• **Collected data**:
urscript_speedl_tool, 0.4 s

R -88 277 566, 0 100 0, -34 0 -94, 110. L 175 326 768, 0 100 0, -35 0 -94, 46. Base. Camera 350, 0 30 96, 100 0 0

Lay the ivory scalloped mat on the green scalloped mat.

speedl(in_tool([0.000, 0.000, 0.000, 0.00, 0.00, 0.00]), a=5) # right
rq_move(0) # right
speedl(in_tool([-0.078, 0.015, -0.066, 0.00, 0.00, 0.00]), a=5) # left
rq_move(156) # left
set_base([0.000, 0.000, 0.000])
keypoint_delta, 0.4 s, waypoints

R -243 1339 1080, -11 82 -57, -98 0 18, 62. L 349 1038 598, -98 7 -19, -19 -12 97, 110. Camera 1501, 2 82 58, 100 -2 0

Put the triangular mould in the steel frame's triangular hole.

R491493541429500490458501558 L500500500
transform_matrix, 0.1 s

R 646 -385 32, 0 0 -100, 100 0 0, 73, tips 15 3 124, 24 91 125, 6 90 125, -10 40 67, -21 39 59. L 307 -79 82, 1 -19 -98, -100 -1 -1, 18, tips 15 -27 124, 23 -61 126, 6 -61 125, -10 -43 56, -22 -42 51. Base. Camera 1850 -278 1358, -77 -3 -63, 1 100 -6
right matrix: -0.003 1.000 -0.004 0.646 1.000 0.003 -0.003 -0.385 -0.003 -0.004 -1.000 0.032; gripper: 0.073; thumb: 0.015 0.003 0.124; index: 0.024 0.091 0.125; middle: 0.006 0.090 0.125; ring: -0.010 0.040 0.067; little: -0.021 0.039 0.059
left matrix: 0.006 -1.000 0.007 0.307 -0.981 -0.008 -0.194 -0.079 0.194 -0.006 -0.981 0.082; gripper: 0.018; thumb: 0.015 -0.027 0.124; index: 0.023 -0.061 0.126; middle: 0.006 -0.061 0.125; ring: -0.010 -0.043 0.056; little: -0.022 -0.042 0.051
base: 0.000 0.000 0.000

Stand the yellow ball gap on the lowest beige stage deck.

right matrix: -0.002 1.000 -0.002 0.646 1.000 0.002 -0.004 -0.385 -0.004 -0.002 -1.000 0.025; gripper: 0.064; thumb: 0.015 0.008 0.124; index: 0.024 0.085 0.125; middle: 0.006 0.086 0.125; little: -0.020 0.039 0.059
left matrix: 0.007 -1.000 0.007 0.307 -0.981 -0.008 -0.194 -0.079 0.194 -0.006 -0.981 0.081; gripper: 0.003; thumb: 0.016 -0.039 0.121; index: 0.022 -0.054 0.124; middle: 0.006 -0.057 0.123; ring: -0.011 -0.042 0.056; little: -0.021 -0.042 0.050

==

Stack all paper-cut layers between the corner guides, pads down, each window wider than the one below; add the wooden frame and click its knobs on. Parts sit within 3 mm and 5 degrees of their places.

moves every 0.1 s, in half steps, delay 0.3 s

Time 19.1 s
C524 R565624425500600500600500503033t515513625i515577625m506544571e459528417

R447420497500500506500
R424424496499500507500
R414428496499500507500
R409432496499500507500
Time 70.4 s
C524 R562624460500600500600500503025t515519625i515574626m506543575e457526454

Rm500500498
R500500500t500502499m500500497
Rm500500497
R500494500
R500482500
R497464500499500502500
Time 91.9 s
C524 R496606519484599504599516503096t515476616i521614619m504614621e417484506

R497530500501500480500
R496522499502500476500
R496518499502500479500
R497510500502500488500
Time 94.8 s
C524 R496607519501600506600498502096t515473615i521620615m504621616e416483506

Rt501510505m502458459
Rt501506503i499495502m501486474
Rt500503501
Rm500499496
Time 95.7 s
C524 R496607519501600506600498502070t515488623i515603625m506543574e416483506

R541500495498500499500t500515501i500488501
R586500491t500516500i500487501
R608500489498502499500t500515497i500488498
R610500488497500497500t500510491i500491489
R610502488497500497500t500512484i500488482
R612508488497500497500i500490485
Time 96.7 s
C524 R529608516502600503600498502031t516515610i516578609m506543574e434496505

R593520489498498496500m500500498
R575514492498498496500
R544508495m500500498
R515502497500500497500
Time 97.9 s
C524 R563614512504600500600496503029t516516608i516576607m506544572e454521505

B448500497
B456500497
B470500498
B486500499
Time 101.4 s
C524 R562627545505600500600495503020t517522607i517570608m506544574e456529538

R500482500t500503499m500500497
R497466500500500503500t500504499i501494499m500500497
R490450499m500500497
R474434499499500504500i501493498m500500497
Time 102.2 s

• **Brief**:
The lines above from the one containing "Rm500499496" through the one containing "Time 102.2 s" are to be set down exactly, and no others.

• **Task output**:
Rm500499496
Time 95.7 s
C524 R496607519501600506600498502070t515488623i515603625m506543574e416483506

R541500495498500499500t500515501i500488501
R586500491t500516500i500487501
R608500489498502499500t500515497i500488498
R610500488497500497500t500510491i500491489
R610502488497500497500t500512484i500488482
R612508488497500497500i500490485
Time 96.7 s
C524 R529608516502600503600498502031t516515610i516578609m506543574e434496505

R593520489498498496500m500500498
R575514492498498496500
R544508495m500500498
R515502497500500497500
Time 97.9 s
C524 R563614512504600500600496503029t516516608i516576607m506544572e454521505

B448500497
B456500497
B470500498
B486500499
Time 101.4 s
C524 R562627545505600500600495503020t517522607i517570608m506544574e456529538

R500482500t500503499m500500497
R497466500500500503500t500504499i501494499m500500497
R490450499m500500497
R474434499499500504500i501493498m500500497
Time 102.2 s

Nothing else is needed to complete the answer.